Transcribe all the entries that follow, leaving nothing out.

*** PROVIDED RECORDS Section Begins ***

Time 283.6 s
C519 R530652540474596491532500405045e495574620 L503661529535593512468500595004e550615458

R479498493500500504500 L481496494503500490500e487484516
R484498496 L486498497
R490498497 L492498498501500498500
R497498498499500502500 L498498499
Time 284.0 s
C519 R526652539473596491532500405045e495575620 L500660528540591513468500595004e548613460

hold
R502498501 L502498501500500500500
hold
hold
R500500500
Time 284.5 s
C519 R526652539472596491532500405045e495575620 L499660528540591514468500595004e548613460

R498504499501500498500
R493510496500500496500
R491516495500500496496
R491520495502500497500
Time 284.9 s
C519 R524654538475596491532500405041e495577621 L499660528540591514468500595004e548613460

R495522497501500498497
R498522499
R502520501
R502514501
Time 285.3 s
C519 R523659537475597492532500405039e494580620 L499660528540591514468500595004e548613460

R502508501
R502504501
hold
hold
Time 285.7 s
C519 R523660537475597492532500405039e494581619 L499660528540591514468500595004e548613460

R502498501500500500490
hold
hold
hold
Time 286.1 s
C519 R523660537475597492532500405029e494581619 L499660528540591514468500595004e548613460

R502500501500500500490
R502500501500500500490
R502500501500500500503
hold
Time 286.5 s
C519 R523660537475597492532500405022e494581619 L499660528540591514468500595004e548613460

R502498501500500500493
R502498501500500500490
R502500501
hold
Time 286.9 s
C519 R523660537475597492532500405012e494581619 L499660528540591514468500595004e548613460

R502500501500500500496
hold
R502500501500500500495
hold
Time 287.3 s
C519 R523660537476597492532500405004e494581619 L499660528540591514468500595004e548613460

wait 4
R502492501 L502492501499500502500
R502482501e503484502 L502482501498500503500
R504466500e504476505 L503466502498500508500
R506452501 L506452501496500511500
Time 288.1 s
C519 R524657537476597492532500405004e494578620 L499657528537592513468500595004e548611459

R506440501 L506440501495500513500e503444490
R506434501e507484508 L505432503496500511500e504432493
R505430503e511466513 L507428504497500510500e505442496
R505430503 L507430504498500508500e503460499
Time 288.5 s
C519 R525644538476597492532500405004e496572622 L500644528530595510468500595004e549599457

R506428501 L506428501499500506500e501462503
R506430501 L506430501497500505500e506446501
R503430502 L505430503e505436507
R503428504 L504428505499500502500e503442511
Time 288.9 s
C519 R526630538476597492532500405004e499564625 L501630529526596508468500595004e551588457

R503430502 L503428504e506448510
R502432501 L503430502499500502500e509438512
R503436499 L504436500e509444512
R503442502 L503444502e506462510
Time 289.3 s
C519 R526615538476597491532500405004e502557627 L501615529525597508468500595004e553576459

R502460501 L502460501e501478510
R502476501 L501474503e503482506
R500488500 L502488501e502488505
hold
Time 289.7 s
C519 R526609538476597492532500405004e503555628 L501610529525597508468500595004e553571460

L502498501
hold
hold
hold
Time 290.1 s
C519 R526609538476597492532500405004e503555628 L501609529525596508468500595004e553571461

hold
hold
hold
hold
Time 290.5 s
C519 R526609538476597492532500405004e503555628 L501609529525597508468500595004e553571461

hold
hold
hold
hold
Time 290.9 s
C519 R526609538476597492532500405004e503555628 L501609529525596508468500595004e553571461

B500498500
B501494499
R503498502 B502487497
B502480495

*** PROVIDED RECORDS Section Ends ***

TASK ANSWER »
Time 283.6 s
C519 R530652540474596491532500405045e495574620 L503661529535593512468500595004e550615458

R479498493500500504500 L481496494503500490500e487484516
R484498496 L486498497
R490498497 L492498498501500498500
R497498498499500502500 L498498499
Time 284.0 s
C519 R526652539473596491532500405045e495575620 L500660528540591513468500595004e548613460

hold
R502498501 L502498501500500500500
hold
hold
R500500500
Time 284.5 s
C519 R526652539472596491532500405045e495575620 L499660528540591514468500595004e548613460

R498504499501500498500
R493510496500500496500
R491516495500500496496
R491520495502500497500
Time 284.9 s
C519 R524654538475596491532500405041e495577621 L499660528540591514468500595004e548613460

R495522497501500498497
R498522499
R502520501
R502514501
Time 285.3 s
C519 R523659537475597492532500405039e494580620 L499660528540591514468500595004e548613460

R502508501
R502504501
hold
hold
Time 285.7 s
C519 R523660537475597492532500405039e494581619 L499660528540591514468500595004e548613460

R502498501500500500490
hold
hold
hold
Time 286.1 s
C519 R523660537475597492532500405029e494581619 L499660528540591514468500595004e548613460

R502500501500500500490
R502500501500500500490
R502500501500500500503
hold
Time 286.5 s
C519 R523660537475597492532500405022e494581619 L499660528540591514468500595004e548613460

R502498501500500500493
R502498501500500500490
R502500501
hold
Time 286.9 s
C519 R523660537475597492532500405012e494581619 L499660528540591514468500595004e548613460

R502500501500500500496
hold
R502500501500500500495
hold
Time 287.3 s
C519 R523660537476597492532500405004e494581619 L499660528540591514468500595004e548613460

wait 4
R502492501 L502492501499500502500
R502482501e503484502 L502482501498500503500
R504466500e504476505 L503466502498500508500
R506452501 L506452501496500511500
Time 288.1 s
C519 R524657537476597492532500405004e494578620 L499657528537592513468500595004e548611459

R506440501 L506440501495500513500e503444490
R506434501e507484508 L505432503496500511500e504432493
R505430503e511466513 L507428504497500510500e505442496
R505430503 L507430504498500508500e503460499
Time 288.5 s
C519 R525644538476597492532500405004e496572622 L500644528530595510468500595004e549599457

R506428501 L506428501499500506500e501462503
R506430501 L506430501497500505500e506446501
R503430502 L505430503e505436507
R503428504 L504428505499500502500e503442511
Time 288.9 s
C519 R526630538476597492532500405004e499564625 L501630529526596508468500595004e551588457

R503430502 L503428504e506448510
R502432501 L503430502499500502500e509438512
R503436499 L504436500e509444512
R503442502 L503444502e506462510
Time 289.3 s
C519 R526615538476597491532500405004e502557627 L501615529525597508468500595004e553576459

R502460501 L502460501e501478510
R502476501 L501474503e503482506
R500488500 L502488501e502488505
hold
Time 289.7 s
C519 R526609538476597492532500405004e503555628 L501610529525597508468500595004e553571460

L502498501
hold
hold
hold
Time 290.1 s
C519 R526609538476597492532500405004e503555628 L501609529525596508468500595004e553571461

hold
hold
hold
hold
Time 290.5 s
C519 R526609538476597492532500405004e503555628 L501609529525597508468500595004e553571461

hold
hold
hold
hold
Time 290.9 s
C519 R526609538476597492532500405004e503555628 L501609529525596508468500595004e553571461

B500498500
B501494499
R503498502 B502487497
B502480495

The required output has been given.